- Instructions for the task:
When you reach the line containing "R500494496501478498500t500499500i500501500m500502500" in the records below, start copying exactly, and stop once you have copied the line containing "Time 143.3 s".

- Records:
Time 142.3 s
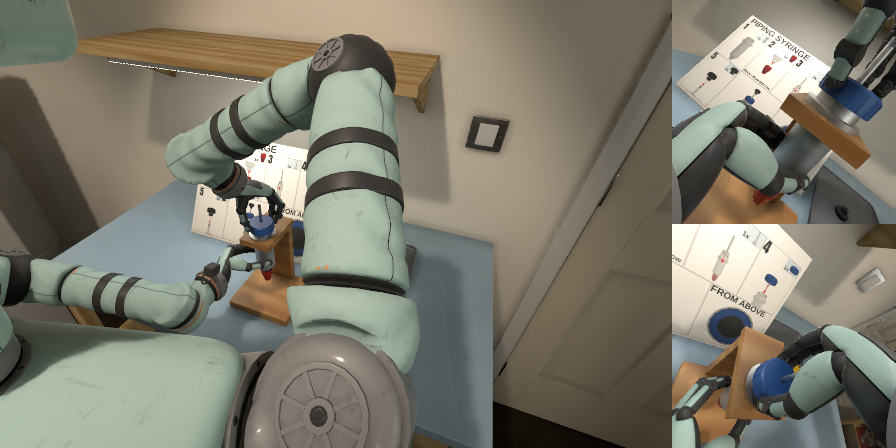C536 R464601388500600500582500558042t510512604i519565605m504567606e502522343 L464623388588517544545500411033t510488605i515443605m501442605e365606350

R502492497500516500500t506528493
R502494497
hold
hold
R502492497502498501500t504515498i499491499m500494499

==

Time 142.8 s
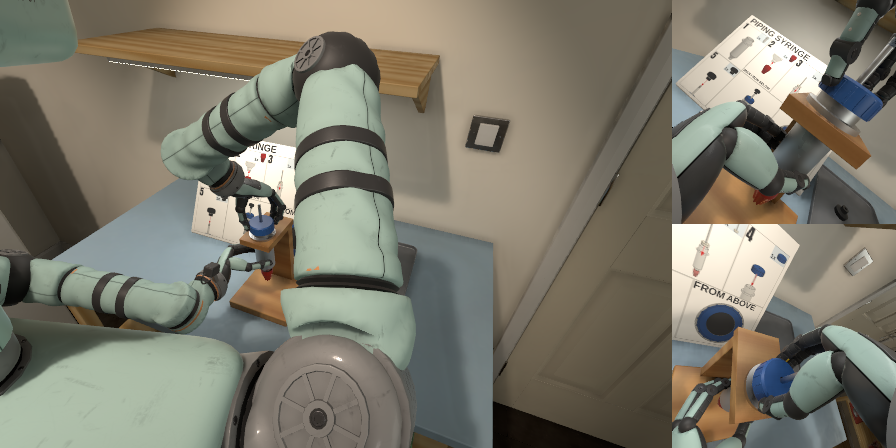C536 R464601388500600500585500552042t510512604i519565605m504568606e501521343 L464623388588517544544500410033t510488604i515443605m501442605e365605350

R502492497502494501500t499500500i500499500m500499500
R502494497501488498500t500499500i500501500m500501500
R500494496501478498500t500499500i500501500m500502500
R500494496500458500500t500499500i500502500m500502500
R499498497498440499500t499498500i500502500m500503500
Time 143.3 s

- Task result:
R500494496501478498500t500499500i500501500m500502500
R500494496500458500500t500499500i500502500m500502500
R499498497498440499500t499498500i500502500m500503500
Time 143.3 s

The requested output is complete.